Penghadangan itu sempat membuat Menteri Pertahanan Amir Sjarifoeddin marah besar. Begitu mendengar insiden tersebut dari pihak Sekutu, ia langsung menelepon Moefreni dan memerintahkan pasukan Resimen V Cikampek untuk mengembalikan isi seluruh gerbong yang dirampas dan membebaskan para serdadu yang tertawan. Namun perintah itu ditolak oleh Moefreni.
“Kalau kita terlalu mentolelir, lambat laun mereka akan menginjak kita dan kita akan kehilangan wibawa,” demikian alasan Moefreni.
Untuk mencegah terjadinya insiden yang sama, selanjutnya pihak Sekutu melibatkan anggota TKR dari Jakarta dalam setiap misi pengiriman logistik via kereta api. Itu terjadi kali pertama pada 11 Desember 1945, saat satu kelompok kadet Akademi Militer Tangerang (AMT) pimpinan Daan Mogot ikut mengawal kereta api yang memuat kiriman logistik untuk para interniran di Bandung.

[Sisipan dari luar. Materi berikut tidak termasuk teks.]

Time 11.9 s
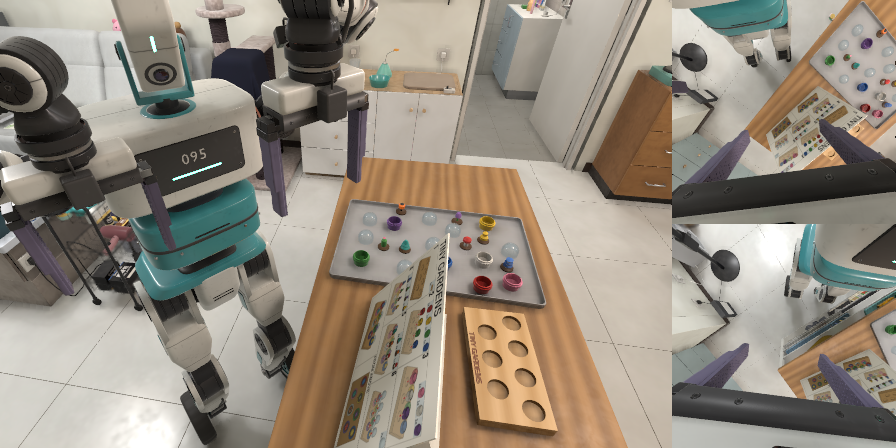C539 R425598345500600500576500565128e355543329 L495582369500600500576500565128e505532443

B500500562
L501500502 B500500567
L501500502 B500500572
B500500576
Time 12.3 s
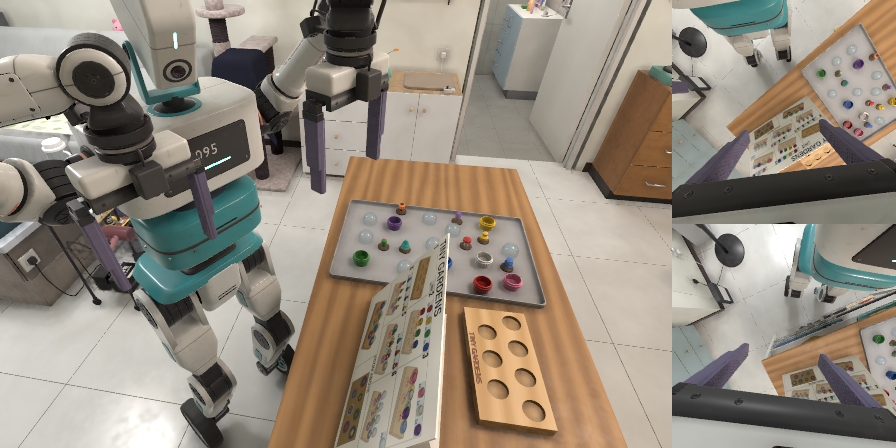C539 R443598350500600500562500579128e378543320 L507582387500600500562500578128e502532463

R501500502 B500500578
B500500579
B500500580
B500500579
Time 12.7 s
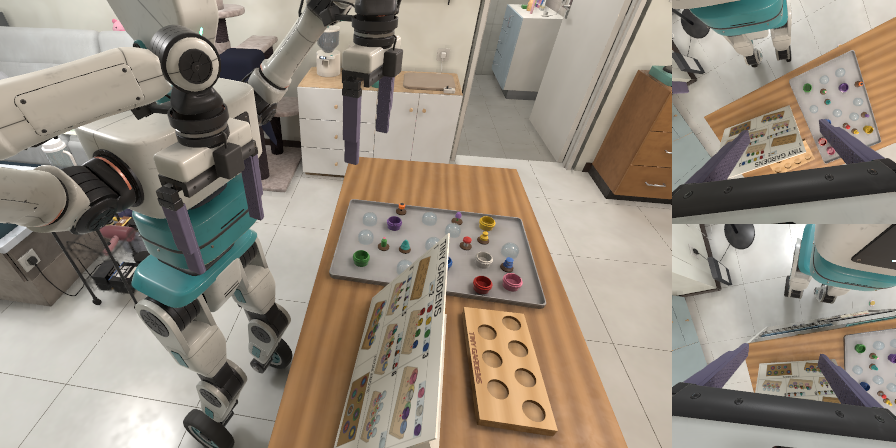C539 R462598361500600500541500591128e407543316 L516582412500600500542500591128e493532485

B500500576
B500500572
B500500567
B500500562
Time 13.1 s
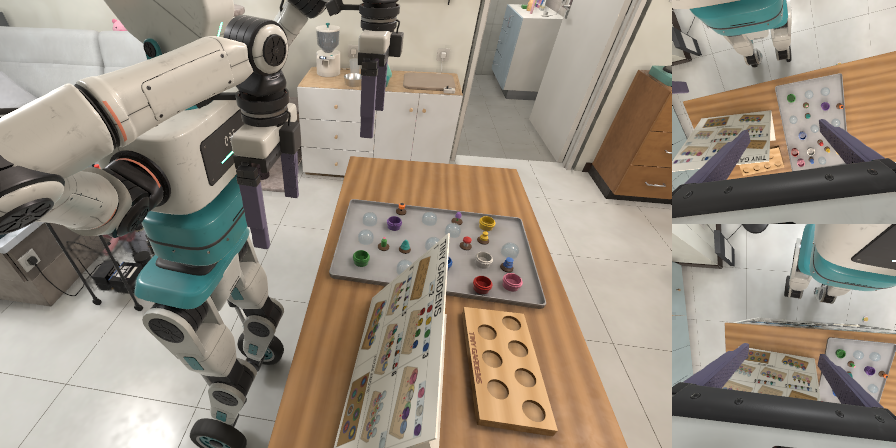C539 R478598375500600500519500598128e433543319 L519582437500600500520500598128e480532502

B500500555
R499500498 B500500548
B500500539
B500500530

Namun hal tersebut tidak diterapkan Sekutu dalam misi pengiriman logistik yang memakai jalur darat lainnya. Kala pasukan dari TKR Jakarta mengawal misi-misi RAPWI via kereta api ke Bandung, di beberapa kota justru penghadangan-penghadangan tetap dilakukan. Salah satu penghadangan yang paling merepotkan militer Inggris terjadi di rute Bogor-Sukabumi-Cianjur-Bandung pada Desember 1945 dan Maret 1946.